Participants : Alex Bombrun [ Univ. of Heidelberg ] , Jean-Baptiste Pomet.

In the terminology of [54] , [55] ,
a *Kepler control system* is a system in dimension n whose drift has
n-1 first integral and compact trajectories
and where the control is “small” in the sense that we are interested in asymptotic properties as the bound on
the control tends to zero.
It is the case in low thrust orbital transfer, see section
4.4 , for negative energy, *i.e.* in the so-called elliptic domain.

For this class of systems, a notion of *average control system* is
introduced in [54] , [55] .
Using averaging techniques in this context is rather natural, since the free
system produces a fast periodic motion and the *small* control a slow
one; averaging is a widespread tool in perturbations of integrable Hamiltonian
systems, and the small control is in some sense a “perturbation”.
In some recent literature, one proceeds as follows: the control is
pre-assigned, for instance to time optimal control via
Pontryagin's Maximum Principle or else to
some feedback designed beforehand. Then, averaging is performed on the
resulting ordinary differential equation,
whose limit behavior is analyzed when the control magnitude tends to zero.

The novelty of [54] (see also [56] )
is to average *before* assigning the control, hence getting a
*control system* that describes the limit behavior better.
For that reason, the average control system is a convenient tool
when comparing different control strategies.

It allowed us to answer an open question stated in [61] on the minimum transfer-time between two elliptic orbit when the thrust magnitude tends to zero, see [57] .
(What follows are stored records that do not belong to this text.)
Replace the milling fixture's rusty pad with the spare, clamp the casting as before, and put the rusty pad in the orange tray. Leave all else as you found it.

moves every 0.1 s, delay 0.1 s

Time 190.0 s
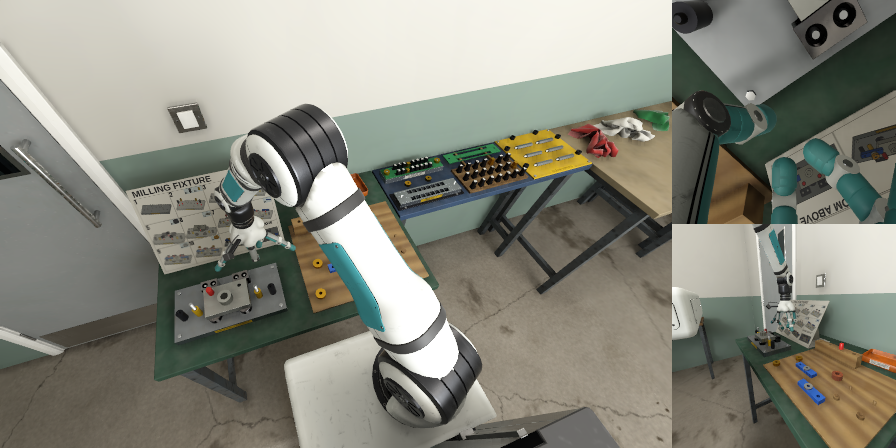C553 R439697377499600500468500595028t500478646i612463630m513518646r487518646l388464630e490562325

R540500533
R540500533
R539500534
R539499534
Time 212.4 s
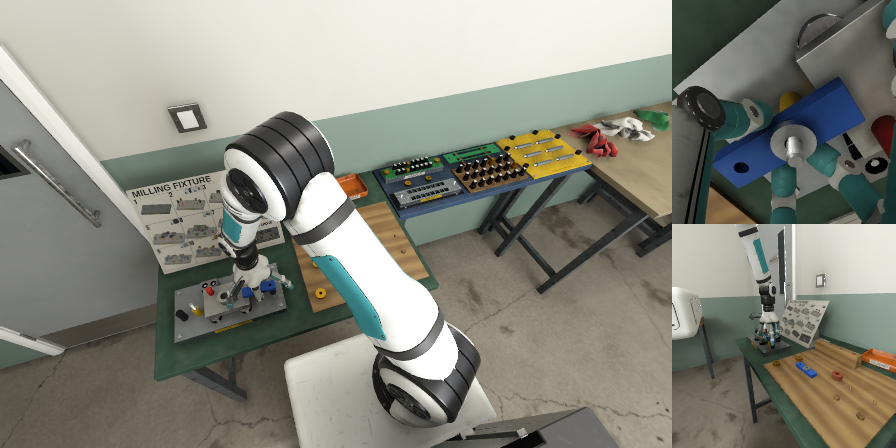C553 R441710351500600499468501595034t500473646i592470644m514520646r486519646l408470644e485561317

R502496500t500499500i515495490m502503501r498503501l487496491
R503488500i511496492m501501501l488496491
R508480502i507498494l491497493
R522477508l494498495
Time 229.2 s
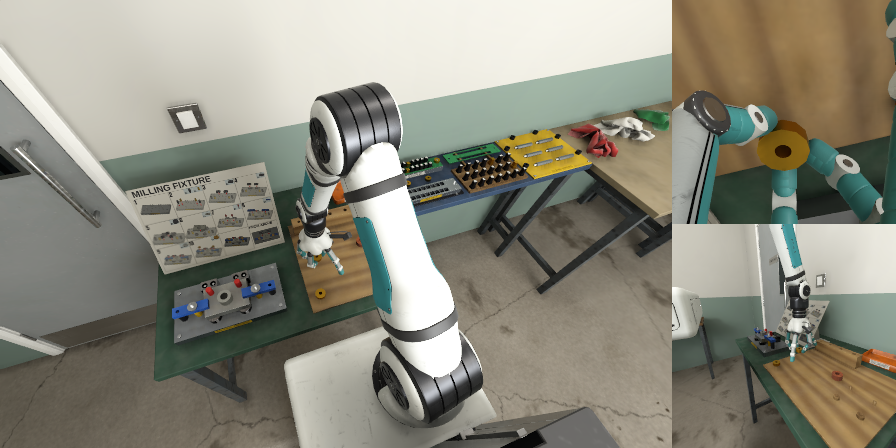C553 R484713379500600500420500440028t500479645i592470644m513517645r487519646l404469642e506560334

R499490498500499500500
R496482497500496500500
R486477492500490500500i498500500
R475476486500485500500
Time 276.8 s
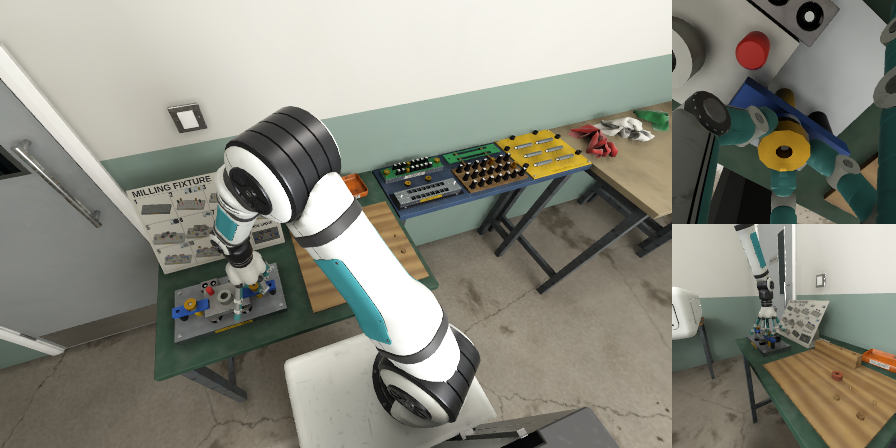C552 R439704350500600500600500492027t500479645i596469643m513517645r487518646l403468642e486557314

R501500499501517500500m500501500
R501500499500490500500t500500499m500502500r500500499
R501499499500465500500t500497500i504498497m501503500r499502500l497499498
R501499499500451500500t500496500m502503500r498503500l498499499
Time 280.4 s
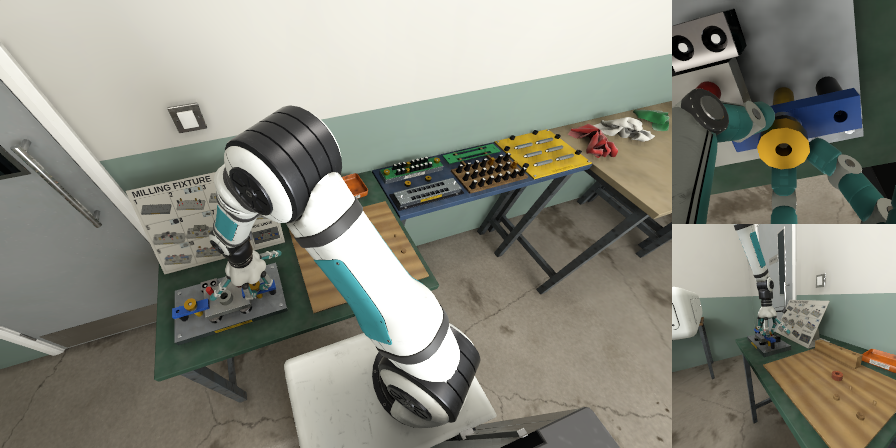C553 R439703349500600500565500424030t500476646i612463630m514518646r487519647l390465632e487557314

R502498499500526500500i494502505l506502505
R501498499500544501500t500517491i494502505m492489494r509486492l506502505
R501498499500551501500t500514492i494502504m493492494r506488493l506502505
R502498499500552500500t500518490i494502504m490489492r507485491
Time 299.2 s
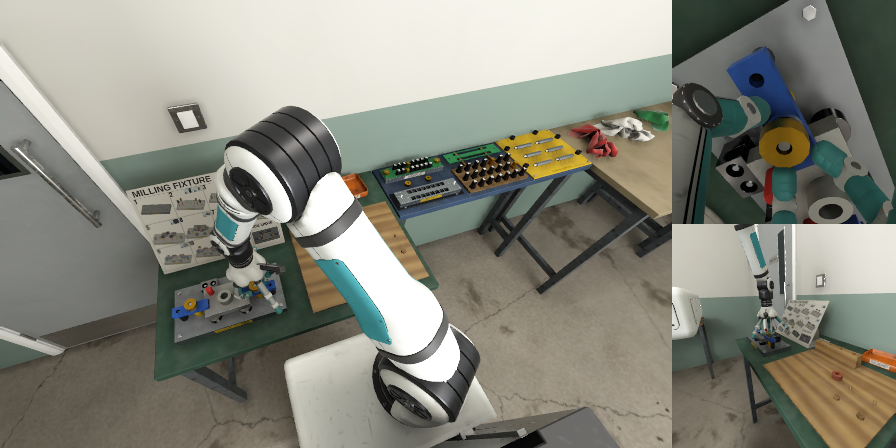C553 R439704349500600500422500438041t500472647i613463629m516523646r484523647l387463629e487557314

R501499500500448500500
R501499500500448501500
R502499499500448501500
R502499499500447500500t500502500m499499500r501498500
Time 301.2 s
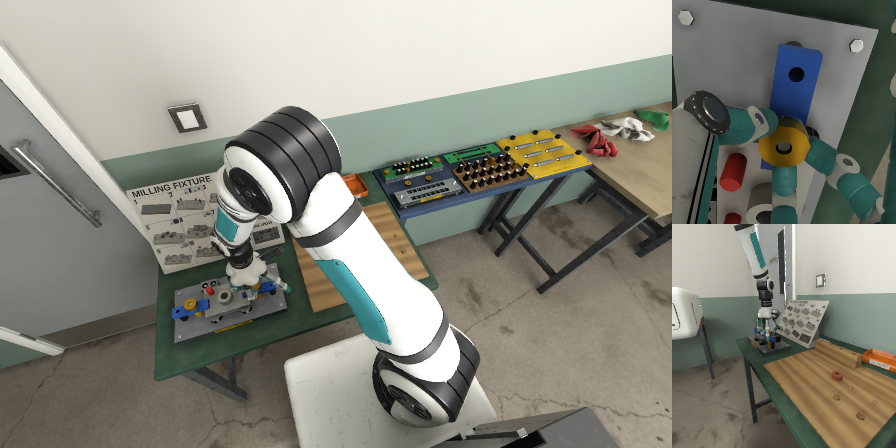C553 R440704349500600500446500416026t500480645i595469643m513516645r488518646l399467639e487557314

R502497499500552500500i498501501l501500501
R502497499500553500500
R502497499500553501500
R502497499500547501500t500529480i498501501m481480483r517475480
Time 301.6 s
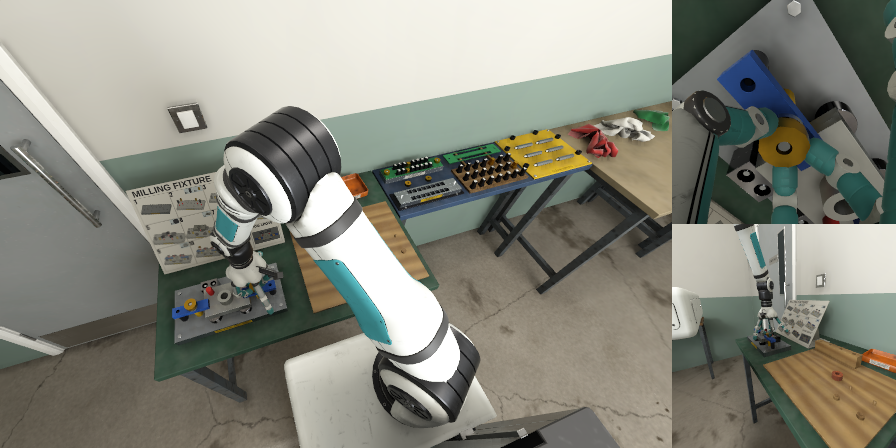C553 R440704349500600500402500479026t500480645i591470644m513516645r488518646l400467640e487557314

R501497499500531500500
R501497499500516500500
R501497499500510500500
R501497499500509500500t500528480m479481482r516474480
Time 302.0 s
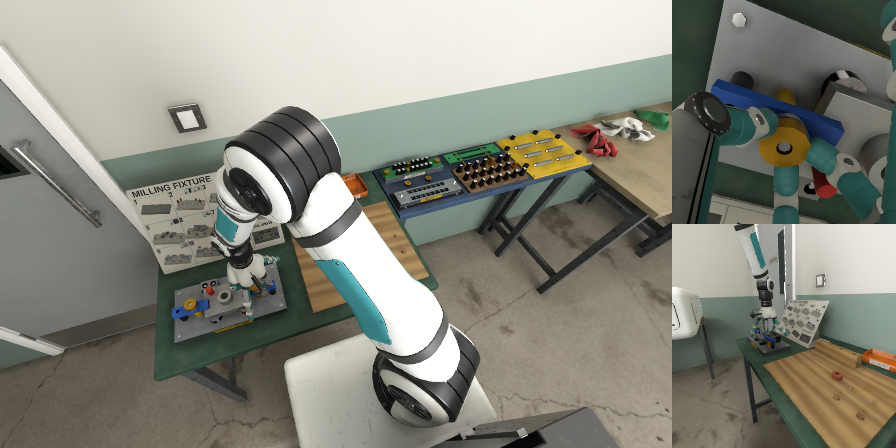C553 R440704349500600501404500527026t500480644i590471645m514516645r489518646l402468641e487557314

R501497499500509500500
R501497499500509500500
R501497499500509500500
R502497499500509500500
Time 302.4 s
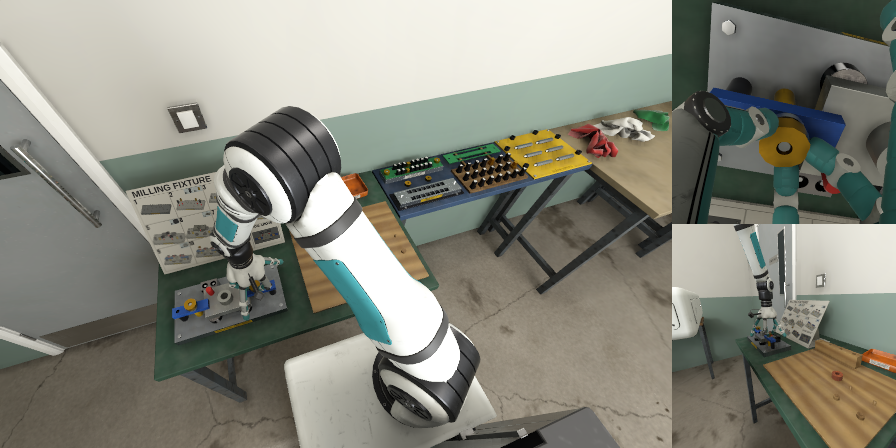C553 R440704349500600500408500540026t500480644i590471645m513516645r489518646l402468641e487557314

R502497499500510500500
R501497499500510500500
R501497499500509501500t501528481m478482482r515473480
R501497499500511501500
Under some controllability conditions that are trivially satisfied in the case at hand, we proved that the average system is one where the velocity set has nonempty interior, i.e. all velocity directions are allowed at any point, and the constraint is convex; mathematically this yields a Finsler structure (in the same way as a controllable system without drift with a quadratic constraint on the control yields a sub-Riemannian structure). An article is in progress, reporting on these results [55] .